知的障害のある被後見人とその家族が、選挙権の行使を求めた裁判で、東京地裁は違憲であることを認めて選挙権を認める判決を下しました。

http://headlines.yahoo.co.jp/hl?a=20130314-00000691-yom-soci

また政府・与党は今国会で法改正にも取り組む意向を示しています。

http://headlines.yahoo.co.jp/hl?a=20130318-00000125-jij-pol

私もこの裁判には注目していました。そして適切な判決であったと思っています。権利擁護の視点に立った判決であったと思います。

しかしながら、2つほど疑問が残りました。

ひとつは、なぜ「後見類型」であったのかということです。

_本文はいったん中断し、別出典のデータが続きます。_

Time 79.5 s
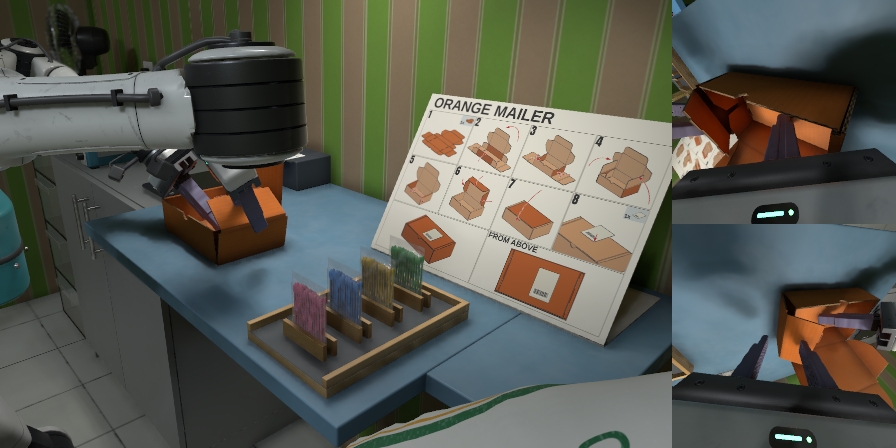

被後見人であるご本人の様子がテレビニュース等で拝見させていただきましたが、しっかりと自分の考えを述べるなどの様子が見られました。「後見」でなく、「保佐」や「補助」という選択肢も十分に考えられたのではないだろうか?

そしてもう一つは、この後見制度を利用する際に、後見、保佐、補助のそれぞれの類型によってできること、できなくなることなどの説明を誰かがすることはなかったのかということです。特に後見類型は選挙権も含めて、その方の様々な権限を制限することになります。こういった説明を誰かがする必要もあったのではないかと思いました。

後見人等が付くことによって、その人がいままでできたことを制限させてしまう機能をもっています。だからこそ制度利用の前に、十分な説明や情報提供が必要になるのだと思います。